Barbara Marx Hubbard, whose book, Conscious Evolution, is one of the seminal works in the modern movement of evolutionary spirituality, also describes an integrated evolution towards greater unity reminiscent of the earlier works of Peirce, James and Dewey. Her vision of our evolutionary future involves a global merging of individual human beings into a greater societal whole. In her book she writes:
We see the earth herself as a whole system. We are being integrated into one interactive, interfeeling body by the same force of evolution that drew atom to atom and cell to cell. Every tendency in us toward greater wholeness, unity and connectedness is reinforced by nature’s tendency toward holism. Integration is inherent in the process of evolution.
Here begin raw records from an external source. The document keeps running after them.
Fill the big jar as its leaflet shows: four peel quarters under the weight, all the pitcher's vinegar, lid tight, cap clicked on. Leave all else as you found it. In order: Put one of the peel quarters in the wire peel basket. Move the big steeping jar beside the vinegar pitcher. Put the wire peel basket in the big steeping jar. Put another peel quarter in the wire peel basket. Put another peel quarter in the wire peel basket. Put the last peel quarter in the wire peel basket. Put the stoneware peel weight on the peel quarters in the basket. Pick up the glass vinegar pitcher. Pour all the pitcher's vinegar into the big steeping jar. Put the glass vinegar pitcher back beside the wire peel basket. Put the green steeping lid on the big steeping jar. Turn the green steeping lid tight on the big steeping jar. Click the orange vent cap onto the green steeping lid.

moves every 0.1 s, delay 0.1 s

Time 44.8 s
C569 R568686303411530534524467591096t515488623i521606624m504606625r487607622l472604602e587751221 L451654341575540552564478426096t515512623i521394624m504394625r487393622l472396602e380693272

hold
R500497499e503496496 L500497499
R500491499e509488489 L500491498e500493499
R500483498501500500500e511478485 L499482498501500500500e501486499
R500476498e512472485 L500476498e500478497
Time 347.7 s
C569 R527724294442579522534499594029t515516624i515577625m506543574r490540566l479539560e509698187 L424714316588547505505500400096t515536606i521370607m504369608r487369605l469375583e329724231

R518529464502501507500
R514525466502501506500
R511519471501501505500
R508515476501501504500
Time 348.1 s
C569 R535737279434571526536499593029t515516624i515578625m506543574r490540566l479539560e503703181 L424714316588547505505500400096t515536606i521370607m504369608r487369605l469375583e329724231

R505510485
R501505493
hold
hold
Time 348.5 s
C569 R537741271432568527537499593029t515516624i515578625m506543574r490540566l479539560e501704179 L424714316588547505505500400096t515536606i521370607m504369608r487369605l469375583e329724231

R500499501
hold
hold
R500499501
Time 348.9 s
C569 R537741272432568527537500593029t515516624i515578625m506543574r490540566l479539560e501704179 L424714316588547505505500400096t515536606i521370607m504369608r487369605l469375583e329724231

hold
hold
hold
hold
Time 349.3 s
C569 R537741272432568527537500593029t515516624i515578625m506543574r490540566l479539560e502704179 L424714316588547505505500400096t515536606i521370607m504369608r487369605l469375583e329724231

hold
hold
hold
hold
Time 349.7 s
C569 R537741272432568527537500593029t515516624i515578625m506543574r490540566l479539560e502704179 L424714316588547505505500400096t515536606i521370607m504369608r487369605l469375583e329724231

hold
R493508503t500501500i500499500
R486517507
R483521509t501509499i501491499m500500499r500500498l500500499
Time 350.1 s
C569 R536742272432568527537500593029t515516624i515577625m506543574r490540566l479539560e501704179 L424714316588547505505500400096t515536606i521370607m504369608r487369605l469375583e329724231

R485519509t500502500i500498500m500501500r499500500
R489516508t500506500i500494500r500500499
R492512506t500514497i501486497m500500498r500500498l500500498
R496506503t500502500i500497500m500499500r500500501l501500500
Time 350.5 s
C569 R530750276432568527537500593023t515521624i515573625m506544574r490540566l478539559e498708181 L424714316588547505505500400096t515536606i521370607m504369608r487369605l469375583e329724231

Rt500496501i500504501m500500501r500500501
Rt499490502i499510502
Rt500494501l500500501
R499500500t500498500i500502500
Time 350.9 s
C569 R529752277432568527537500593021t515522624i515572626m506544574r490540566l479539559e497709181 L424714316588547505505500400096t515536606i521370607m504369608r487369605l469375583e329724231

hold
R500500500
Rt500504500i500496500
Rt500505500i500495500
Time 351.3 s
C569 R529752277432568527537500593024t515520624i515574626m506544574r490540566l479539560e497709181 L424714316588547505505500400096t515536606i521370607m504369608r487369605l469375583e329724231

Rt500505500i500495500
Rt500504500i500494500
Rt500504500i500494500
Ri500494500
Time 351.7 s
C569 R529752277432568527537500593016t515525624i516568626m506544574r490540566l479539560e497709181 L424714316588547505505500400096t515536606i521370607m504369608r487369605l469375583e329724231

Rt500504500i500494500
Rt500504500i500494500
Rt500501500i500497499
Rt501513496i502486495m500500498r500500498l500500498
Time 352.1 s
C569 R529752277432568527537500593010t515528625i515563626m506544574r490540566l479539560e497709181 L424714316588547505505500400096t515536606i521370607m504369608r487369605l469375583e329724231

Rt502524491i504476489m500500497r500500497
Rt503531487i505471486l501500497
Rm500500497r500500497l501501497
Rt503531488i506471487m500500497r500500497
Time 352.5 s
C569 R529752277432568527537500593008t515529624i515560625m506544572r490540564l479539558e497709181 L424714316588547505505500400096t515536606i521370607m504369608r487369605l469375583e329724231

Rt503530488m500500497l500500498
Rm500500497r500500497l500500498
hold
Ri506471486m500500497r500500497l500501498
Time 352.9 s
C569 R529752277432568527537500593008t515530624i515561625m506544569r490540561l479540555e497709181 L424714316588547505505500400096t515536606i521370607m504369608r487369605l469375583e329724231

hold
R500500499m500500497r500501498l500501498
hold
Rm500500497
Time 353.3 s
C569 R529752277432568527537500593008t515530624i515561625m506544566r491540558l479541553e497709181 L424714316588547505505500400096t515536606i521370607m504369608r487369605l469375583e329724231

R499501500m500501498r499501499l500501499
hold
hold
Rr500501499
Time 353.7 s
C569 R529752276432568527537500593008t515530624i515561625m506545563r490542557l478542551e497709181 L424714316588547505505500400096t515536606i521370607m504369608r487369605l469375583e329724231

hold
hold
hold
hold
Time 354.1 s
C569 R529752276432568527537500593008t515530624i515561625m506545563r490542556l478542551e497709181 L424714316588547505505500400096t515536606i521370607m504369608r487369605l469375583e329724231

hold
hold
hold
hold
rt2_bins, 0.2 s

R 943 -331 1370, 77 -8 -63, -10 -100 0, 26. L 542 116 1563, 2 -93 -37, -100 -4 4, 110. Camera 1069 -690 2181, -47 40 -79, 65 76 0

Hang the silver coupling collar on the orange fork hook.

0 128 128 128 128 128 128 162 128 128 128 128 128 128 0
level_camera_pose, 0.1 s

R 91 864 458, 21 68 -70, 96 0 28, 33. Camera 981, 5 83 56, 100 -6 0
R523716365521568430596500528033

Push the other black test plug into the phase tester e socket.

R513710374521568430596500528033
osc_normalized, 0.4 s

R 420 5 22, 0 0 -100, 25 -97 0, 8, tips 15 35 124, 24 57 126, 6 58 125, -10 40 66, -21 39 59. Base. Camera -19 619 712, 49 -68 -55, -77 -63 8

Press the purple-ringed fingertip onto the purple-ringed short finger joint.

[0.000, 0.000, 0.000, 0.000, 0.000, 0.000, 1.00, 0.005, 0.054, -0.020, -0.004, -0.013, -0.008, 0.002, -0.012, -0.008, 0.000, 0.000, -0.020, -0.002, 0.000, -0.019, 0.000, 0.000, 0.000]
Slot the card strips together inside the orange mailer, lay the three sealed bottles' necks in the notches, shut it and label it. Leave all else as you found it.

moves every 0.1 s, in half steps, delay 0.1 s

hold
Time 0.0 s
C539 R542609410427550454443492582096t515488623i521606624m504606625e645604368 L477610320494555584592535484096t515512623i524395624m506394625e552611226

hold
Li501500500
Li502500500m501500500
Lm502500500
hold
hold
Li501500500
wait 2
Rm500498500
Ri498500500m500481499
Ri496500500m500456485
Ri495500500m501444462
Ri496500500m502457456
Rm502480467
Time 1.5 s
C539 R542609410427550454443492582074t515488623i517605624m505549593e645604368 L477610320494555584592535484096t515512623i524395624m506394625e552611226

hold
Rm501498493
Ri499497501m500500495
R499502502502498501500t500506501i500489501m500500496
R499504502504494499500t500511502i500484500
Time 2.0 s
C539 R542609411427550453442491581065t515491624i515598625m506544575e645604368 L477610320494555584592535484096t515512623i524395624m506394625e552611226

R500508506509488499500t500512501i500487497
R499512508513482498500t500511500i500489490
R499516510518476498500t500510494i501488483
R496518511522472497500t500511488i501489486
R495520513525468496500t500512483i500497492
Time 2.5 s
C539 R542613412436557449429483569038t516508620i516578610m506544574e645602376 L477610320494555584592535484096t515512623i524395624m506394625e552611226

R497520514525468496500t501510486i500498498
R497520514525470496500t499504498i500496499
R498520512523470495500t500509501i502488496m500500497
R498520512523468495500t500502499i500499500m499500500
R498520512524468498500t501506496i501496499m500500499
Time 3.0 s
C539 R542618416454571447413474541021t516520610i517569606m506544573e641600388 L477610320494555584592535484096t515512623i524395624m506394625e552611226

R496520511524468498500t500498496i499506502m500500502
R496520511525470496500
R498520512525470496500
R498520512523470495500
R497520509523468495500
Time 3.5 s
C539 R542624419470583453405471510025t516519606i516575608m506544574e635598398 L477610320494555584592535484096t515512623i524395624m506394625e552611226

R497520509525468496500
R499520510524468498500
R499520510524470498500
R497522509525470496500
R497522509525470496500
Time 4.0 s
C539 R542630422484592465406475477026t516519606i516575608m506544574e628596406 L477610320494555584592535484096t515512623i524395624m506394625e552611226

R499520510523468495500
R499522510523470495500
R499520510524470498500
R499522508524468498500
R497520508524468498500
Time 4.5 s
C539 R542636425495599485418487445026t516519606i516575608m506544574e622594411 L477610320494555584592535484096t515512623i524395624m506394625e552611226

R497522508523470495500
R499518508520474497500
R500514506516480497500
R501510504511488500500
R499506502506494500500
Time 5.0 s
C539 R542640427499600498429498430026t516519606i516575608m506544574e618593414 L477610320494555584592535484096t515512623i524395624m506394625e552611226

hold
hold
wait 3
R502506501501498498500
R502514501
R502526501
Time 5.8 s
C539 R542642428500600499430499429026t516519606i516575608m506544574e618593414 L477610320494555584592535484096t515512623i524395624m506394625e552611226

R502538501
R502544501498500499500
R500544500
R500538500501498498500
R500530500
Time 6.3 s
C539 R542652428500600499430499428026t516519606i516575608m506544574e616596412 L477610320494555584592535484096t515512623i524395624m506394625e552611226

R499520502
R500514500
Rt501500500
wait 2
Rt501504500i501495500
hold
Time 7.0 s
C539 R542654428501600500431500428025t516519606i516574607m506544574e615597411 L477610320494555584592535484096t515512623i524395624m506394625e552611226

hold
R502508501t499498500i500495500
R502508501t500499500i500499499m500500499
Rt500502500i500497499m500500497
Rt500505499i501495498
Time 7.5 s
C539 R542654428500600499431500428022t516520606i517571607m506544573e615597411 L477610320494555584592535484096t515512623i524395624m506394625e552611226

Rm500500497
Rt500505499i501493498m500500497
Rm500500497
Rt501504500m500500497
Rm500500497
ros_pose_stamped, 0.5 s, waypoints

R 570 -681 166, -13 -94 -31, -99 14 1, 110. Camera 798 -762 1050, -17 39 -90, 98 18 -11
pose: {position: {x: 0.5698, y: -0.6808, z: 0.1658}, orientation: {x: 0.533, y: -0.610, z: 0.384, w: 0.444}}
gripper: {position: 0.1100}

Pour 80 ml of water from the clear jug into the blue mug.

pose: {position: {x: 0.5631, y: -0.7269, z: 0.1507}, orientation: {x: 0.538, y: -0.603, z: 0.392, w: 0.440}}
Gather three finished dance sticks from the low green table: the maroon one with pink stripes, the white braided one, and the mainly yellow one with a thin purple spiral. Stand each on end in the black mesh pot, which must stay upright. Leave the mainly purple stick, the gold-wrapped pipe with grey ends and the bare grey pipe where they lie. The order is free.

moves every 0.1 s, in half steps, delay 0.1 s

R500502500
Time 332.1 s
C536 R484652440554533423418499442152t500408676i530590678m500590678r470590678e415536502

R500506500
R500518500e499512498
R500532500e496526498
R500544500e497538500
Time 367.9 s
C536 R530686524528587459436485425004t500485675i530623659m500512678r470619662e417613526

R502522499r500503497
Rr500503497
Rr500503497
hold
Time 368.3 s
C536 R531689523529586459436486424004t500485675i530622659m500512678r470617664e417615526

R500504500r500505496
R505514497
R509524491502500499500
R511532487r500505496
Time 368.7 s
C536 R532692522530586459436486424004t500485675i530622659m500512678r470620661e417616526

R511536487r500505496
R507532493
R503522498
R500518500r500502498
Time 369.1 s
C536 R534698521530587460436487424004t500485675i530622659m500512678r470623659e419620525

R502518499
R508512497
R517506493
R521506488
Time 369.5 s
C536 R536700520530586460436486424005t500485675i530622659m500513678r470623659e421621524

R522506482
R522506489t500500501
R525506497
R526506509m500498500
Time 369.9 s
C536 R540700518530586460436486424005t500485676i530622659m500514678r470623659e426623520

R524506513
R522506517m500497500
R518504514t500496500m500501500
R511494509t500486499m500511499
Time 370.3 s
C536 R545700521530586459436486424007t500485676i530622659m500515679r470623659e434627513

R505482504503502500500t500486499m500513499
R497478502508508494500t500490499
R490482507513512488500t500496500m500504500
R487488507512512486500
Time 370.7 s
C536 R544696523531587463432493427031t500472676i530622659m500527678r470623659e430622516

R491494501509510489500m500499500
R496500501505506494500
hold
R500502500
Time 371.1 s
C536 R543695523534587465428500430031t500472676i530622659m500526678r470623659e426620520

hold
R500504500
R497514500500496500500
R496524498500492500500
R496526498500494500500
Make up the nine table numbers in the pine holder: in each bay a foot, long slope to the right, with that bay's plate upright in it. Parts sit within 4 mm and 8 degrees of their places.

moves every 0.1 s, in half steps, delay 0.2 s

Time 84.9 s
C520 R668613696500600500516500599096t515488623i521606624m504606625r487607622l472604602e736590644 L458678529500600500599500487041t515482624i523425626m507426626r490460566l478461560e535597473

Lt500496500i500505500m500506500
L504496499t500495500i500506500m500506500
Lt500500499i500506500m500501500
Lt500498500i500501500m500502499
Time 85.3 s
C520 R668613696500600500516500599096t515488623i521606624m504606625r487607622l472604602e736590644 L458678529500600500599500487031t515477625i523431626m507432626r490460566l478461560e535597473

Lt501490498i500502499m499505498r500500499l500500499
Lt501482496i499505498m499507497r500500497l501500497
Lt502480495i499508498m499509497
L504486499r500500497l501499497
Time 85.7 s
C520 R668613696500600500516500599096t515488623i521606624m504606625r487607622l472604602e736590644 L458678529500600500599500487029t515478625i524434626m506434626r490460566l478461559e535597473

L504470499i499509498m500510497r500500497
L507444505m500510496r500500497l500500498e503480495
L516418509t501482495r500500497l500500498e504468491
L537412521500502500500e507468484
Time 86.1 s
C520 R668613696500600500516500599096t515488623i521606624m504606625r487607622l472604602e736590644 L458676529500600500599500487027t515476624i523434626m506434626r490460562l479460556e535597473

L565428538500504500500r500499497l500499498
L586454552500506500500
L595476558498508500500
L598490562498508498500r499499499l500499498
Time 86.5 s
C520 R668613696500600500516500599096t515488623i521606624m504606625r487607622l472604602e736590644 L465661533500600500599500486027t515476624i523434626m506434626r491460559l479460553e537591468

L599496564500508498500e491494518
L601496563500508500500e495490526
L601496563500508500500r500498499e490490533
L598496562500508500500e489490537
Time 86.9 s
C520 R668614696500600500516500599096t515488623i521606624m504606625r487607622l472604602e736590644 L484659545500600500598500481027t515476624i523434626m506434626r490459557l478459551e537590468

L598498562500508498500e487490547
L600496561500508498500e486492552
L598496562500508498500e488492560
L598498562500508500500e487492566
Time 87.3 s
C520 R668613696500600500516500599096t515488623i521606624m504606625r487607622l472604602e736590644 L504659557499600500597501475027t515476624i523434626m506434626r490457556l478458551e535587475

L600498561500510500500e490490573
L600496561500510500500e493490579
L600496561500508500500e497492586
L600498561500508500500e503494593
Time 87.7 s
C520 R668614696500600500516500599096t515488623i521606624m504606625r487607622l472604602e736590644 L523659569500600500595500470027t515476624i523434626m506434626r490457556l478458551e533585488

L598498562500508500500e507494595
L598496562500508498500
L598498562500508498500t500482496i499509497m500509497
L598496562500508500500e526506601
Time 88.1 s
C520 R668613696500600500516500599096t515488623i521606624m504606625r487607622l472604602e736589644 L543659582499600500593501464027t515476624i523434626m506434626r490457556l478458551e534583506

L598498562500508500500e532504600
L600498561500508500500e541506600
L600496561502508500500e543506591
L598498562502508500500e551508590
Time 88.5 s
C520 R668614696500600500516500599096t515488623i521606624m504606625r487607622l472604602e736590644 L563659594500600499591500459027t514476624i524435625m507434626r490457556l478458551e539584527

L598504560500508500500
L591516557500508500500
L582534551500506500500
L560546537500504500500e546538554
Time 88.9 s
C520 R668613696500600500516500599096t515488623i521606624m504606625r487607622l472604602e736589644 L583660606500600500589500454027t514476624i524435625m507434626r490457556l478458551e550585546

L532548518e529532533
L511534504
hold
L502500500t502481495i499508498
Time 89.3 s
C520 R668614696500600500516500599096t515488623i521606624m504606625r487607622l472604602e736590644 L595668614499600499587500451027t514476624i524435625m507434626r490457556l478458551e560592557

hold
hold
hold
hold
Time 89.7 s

If we examine the writings of other modern leaders in the evolutionary spirituality movement we will find many elements of classical American philosophy that have found new expressions. Why is it that the tradition of American Philosophy appears to garner so little recognition from those inspired by these ideas? One reason might be that the very utilitarian streak that characterizes American Philosophy also makes most Americans disinterested in philosophical history. I believe another reason for this lack of recognition has to do with the cultural shifts that removed Pragmatism from the public eye in the middle decades of the twentieth century. After this dormant period, the philosophy of Pragmatism began to resurface in academic circles in the 1980s and it seems that the progressive mood that led to this resurgence of academic interest in Pragmatism might also be generating the surge of popular interest in evolutionary spirituality today.